None of this is delivered in a remotely subtle fashion. We're working with a television template often used for children's shows after all. Even so, there's always these little flashes of brilliance to the visual acting of characters and their vocal deliveries that adds so much humanity. The overall visual style of the show is tremendous as well. Bold colours at critical moments, surreal backgrounds and an increasingly psychedelic feel as the show rolls on.

Late into the show it's revealed that as people have started being born and living their entire lives in space that it's doing weird things to their brains. People are gaining faster and faster reaction times and may even be developing forms of mental telepathy. It's explored through some villains of the week before serving as a nuclear strike on our lead boy Amuro's brain when he kills someone he seemed to be developing a psychic connection to. It all builds to a rough proposal that perhaps with time, humanity will be capable of evolving into a species with such innate understanding of each other that conflicts will cease to occur.

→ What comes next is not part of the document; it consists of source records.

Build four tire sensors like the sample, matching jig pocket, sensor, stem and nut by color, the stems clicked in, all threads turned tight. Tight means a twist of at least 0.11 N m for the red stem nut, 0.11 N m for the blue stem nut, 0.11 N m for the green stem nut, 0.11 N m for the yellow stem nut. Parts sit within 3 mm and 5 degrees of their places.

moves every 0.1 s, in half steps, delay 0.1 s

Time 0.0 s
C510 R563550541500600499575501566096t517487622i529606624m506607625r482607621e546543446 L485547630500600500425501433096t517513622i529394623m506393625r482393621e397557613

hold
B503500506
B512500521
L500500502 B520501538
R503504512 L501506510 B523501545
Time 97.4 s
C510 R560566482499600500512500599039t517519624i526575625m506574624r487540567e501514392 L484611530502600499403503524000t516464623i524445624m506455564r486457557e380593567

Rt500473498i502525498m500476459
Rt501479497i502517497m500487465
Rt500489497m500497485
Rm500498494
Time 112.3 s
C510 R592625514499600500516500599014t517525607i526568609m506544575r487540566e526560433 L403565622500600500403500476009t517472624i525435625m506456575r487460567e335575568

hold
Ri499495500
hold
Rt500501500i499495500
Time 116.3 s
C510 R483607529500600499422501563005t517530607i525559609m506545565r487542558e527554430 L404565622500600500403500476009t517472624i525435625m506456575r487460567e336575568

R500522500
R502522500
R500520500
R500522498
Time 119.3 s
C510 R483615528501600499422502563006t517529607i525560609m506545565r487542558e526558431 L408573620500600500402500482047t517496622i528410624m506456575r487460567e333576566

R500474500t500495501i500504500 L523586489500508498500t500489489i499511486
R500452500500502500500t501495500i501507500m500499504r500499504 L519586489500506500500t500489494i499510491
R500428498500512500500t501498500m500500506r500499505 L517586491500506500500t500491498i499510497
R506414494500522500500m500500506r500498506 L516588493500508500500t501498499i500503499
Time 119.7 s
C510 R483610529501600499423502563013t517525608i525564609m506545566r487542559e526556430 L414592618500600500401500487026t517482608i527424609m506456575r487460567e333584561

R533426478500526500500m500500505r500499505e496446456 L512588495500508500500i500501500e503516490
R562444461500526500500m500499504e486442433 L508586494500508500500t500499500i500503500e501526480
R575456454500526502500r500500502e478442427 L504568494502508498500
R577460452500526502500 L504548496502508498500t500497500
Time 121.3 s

Sadly any such optimism is obstructed by a few things. For a start there's 43 episodes' worth of grizzled aging NCOs we have to kill to stay alive. Second, we were supposed have 50 episodes' worth. The show was axed for poor ratings and terrible toy sales. The way this show handles its shiny new toy requirements is interesting as well. For the first 25 or so episodes there's almost no new robots. Just the Gundam, Guncannon, Guntank and endless green Zakus to fight. You're lucky if there's a blue Gouf or a black Dom in the episode! However, word of the Gundam's resilience causes a shift in Zeon's doctrine: "we must build more prototype superweapons". It's a fun conceit to start shoving increasingly goofy new robots each week and it serves as a neat reflection on Nazi Germany's fixation with its own dumb prototypes. My only criticism here is nobody makes a joke about inventing your own stupid Zeonic pipe thread measuring system like Mercedes did with the bloody Panzergewind format I have to deal with in my day job back in reality.

The music rules. Late 70s disco tracks with analogue synths fully set to sound as "space" as possible. It's a bit camp and silly but that only adds to the unique atmosphere this show has. It's ambitious because it strains at its bonds. When those limitations are removed, it's going to become something different. That push and pull against and with the times are part of what makes this show feel so unique even within its own franchise.

I'm doing a terrible job convincing you but you should watch this show. It's a classic.